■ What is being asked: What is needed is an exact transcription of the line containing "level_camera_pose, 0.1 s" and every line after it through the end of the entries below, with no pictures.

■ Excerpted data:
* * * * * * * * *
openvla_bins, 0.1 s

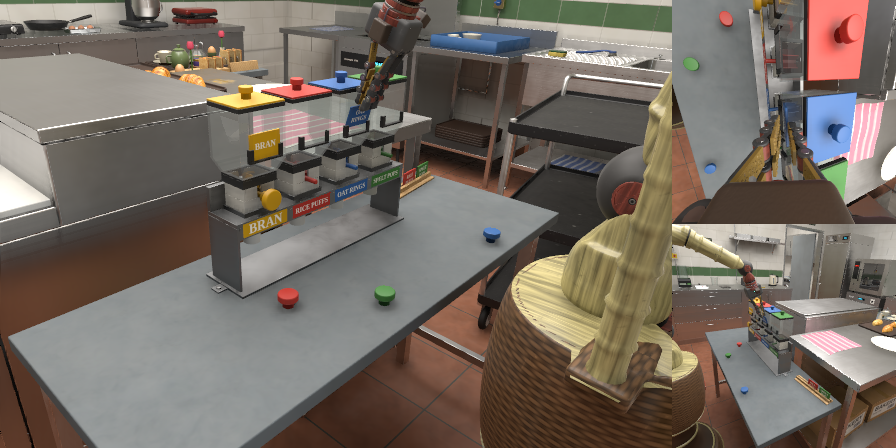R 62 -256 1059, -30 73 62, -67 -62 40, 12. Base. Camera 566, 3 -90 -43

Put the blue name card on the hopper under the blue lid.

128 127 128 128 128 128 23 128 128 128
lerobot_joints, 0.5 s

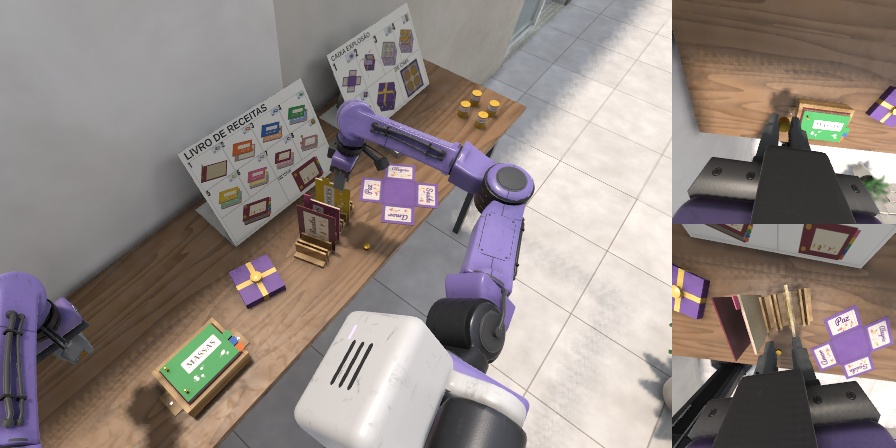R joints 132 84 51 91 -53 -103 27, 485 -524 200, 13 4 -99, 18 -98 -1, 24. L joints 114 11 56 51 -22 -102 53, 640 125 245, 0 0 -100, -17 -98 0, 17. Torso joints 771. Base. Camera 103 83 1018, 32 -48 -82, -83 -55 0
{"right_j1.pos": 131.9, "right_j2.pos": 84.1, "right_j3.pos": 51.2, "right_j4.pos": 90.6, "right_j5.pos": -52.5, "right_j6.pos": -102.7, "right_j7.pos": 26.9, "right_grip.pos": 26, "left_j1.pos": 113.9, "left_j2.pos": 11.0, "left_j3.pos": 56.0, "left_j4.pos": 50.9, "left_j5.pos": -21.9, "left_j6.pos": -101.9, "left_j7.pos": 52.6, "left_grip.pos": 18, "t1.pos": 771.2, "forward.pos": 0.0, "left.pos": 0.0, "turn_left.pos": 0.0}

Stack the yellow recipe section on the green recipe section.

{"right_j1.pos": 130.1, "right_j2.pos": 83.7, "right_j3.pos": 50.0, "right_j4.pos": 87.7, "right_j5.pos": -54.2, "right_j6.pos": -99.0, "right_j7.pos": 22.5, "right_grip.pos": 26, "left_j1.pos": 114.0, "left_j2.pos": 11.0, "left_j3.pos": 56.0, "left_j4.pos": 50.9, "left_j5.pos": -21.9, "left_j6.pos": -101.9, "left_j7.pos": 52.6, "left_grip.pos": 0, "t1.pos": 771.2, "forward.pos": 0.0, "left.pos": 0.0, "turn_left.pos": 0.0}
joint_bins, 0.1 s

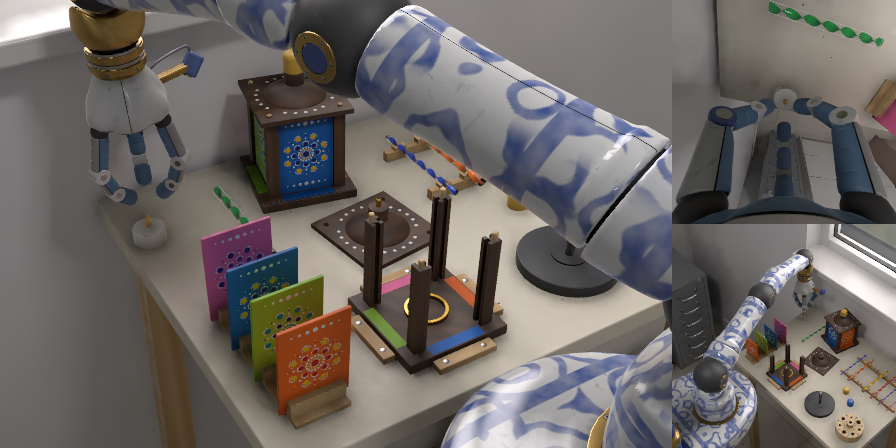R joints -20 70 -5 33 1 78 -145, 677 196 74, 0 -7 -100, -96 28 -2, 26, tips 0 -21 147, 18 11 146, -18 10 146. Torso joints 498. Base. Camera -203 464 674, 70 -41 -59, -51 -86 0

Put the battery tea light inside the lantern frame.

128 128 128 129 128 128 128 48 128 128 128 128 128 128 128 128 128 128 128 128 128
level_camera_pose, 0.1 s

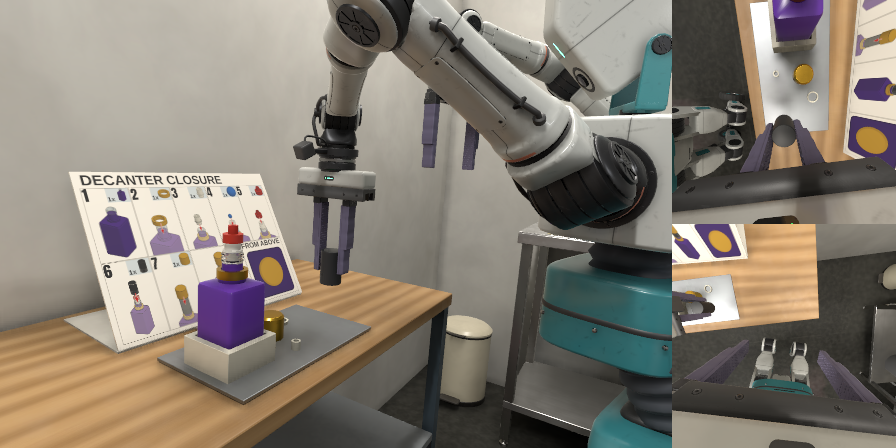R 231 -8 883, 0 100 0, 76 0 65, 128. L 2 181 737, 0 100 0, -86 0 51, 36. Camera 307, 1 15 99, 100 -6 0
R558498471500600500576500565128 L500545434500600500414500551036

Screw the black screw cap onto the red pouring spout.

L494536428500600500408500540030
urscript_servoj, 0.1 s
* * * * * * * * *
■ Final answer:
level_camera_pose, 0.1 s

R 231 -8 883, 0 100 0, 76 0 65, 128. L 2 181 737, 0 100 0, -86 0 51, 36. Camera 307, 1 15 99, 100 -6 0
R558498471500600500576500565128 L500545434500600500414500551036

Screw the black screw cap onto the red pouring spout.

L494536428500600500408500540030
urscript_servoj, 0.1 s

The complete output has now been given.